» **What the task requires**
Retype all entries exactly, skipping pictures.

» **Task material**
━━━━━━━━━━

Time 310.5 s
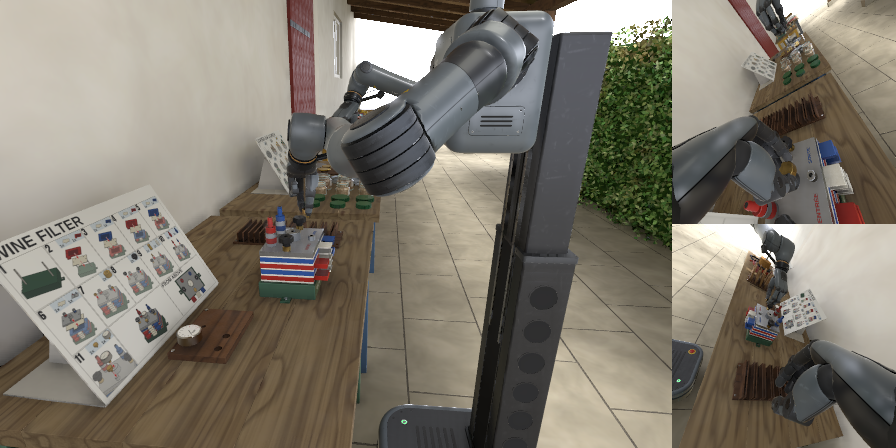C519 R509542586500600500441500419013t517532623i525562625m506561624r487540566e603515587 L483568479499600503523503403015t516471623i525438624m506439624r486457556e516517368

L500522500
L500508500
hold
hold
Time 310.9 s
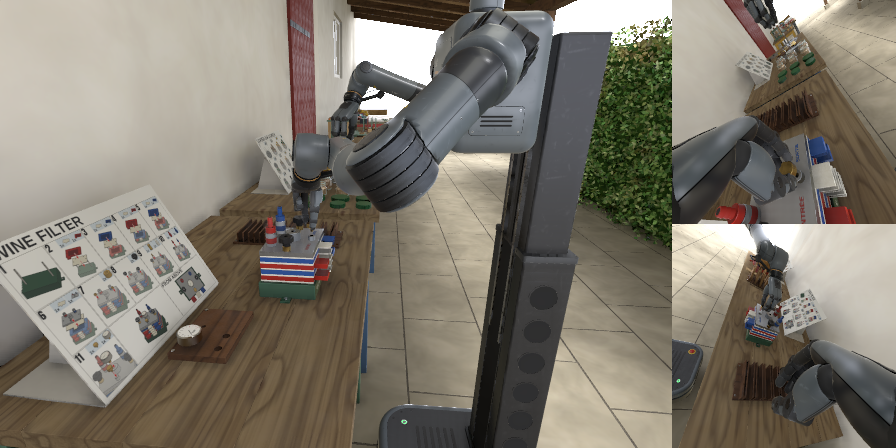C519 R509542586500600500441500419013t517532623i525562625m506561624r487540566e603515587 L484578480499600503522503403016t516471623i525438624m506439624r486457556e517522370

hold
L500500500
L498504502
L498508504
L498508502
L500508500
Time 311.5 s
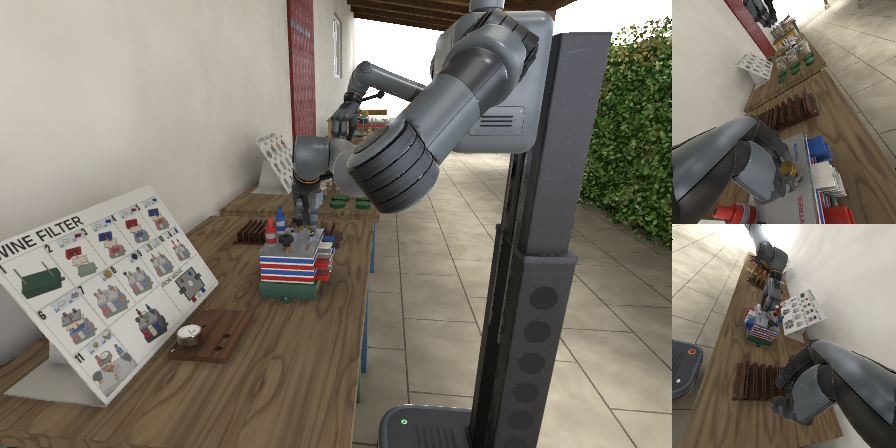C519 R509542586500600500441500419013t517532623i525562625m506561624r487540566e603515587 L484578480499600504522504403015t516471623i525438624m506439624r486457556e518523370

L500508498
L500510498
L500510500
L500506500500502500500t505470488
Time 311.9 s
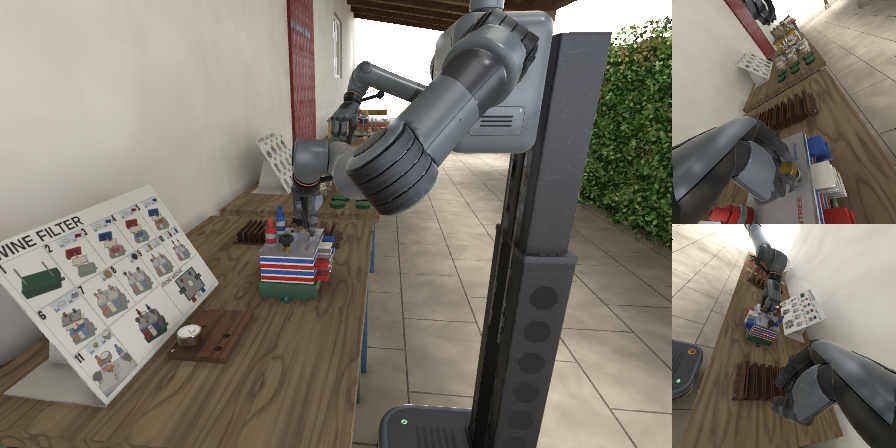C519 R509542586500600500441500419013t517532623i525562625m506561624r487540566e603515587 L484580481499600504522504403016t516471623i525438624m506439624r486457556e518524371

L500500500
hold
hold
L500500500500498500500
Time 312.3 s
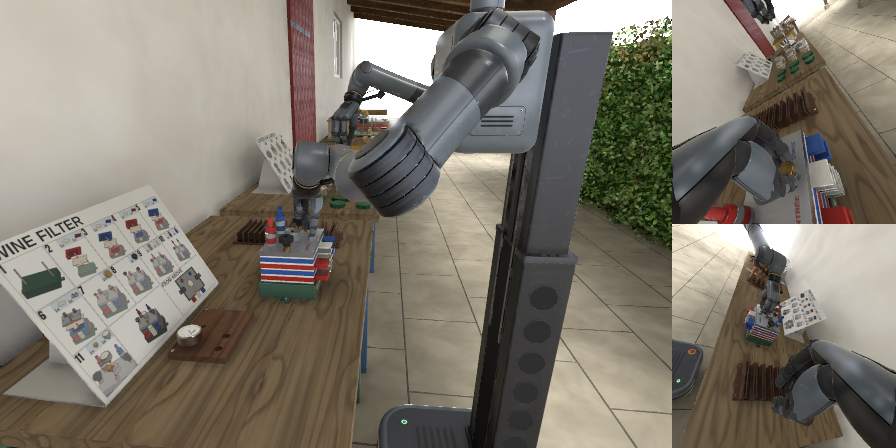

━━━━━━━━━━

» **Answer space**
Time 310.5 s
C519 R509542586500600500441500419013t517532623i525562625m506561624r487540566e603515587 L483568479499600503523503403015t516471623i525438624m506439624r486457556e516517368

L500522500
L500508500
hold
hold
Time 310.9 s
C519 R509542586500600500441500419013t517532623i525562625m506561624r487540566e603515587 L484578480499600503522503403016t516471623i525438624m506439624r486457556e517522370

hold
L500500500
L498504502
L498508504
L498508502
L500508500
Time 311.5 s
C519 R509542586500600500441500419013t517532623i525562625m506561624r487540566e603515587 L484578480499600504522504403015t516471623i525438624m506439624r486457556e518523370

L500508498
L500510498
L500510500
L500506500500502500500t505470488
Time 311.9 s
C519 R509542586500600500441500419013t517532623i525562625m506561624r487540566e603515587 L484580481499600504522504403016t516471623i525438624m506439624r486457556e518524371

L500500500
hold
hold
L500500500500498500500
Time 312.3 s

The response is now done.